Tuberculosis (TB) is a serious bacterial infection primarily affecting the lungs, caused by the bacterium Mycobacterium tuberculosis. Screening tests are widely used to identify infected individuals, allowing for timely treatment to prevent progression to active disease. These methods detect the body’s immune response to the bacteria, but they are not perfect diagnostic tools. A TB screening test can yield a positive result even when a true infection with M. tuberculosis is absent, which is known as a false positive.
Types of Tuberculosis Screening Tests
Two primary methods are used for initial screening: the Tuberculin Skin Test (TST), also known as the PPD test, and the Interferon-Gamma Release Assay (IGRA). The TST involves an intradermal injection of a purified protein derivative (PPD) derived from the TB bacteria. A healthcare professional observes the injection site 48 to 72 hours later to measure the size of the resulting raised, hardened area (induration), which indicates an immune reaction.
The IGRA is a blood test. It measures the release of a specific signaling molecule, interferon-gamma (IFN-γ), from white blood cells when the sample is exposed to antigens that mimic those found in M. tuberculosis. This test offers a quantitative measurement of the immune response, unlike the visual assessment required for the TST.
Factors Leading to False Positive Results
False positive results are largely influenced by the type of screening test used. This occurs when the test detects an immune response not caused by a true M. tuberculosis infection. The Bacille Calmette-Guérin (BCG) vaccine, a vaccine for TB used in many countries outside the United States, is the most common cause of TST false positives.
The BCG vaccine contains a weakened strain of Mycobacterium bovis, which shares antigens with M. tuberculosis. When a person who received the BCG vaccine is given a TST, their immune system recognizes the PPD antigens, leading to a positive skin reaction even without genuine infection. The duration and intensity of this false positive reaction are generally greater if the vaccination was administered later than infancy or if multiple doses were received.

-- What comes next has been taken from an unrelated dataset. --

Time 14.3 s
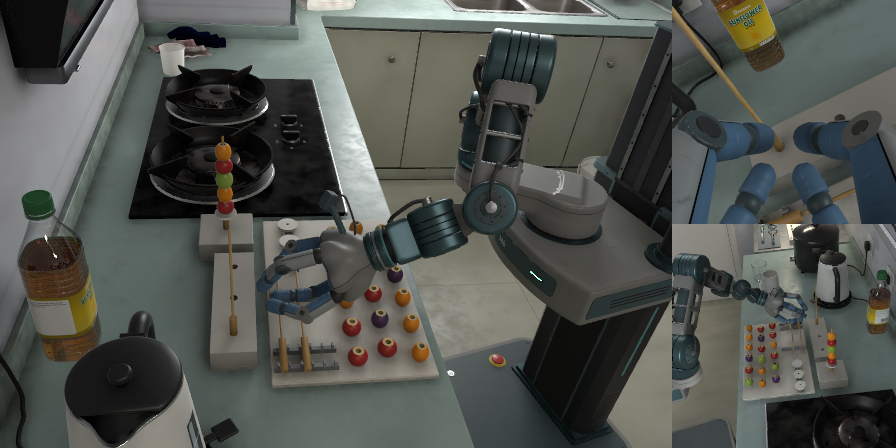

Another source of false-positive results, particularly with the TST, is exposure to nontuberculous mycobacteria (NTM). These are common mycobacteria found naturally in the environment, such as in soil and water. Exposure to these organisms can sensitize the immune system, leading to a cross-reaction when the PPD is introduced.

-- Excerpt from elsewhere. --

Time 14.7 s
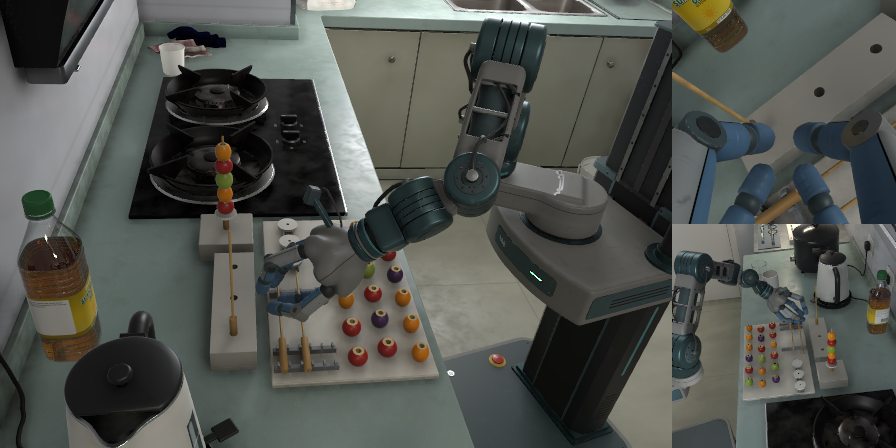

IGRA tests are significantly less susceptible to false positives from both the BCG vaccine and NTM exposure. This is because IGRA assays use antigens highly specific to M. tuberculosis that are not present in the BCG strain or most NTM. Therefore, for individuals who have received the BCG vaccine, an IGRA is often the preferred screening method.
Interpreting a True Positive Result
When factors leading to a false positive have been ruled out, a positive TB screening test signifies that the person has been infected with M. tuberculosis bacteria. However, a positive screen alone cannot distinguish between the two states of infection: latent TB infection (LTBI) and active TB disease. This distinction requires further medical evaluation.
Latent TB infection means the bacteria are present but remain dormant and inactive. In this state, the person is asymptomatic, not sick, and cannot spread the bacteria to others. The immune system has successfully contained the bacteria, which can remain alive for many years.
Active TB disease occurs when the bacteria overcome the body’s immune defenses and multiply rapidly. This condition causes the person to become ill, often presenting with symptoms like a persistent cough, fever, night sweats, and unexplained weight loss. Individuals with active disease can transmit the infection to others through the air.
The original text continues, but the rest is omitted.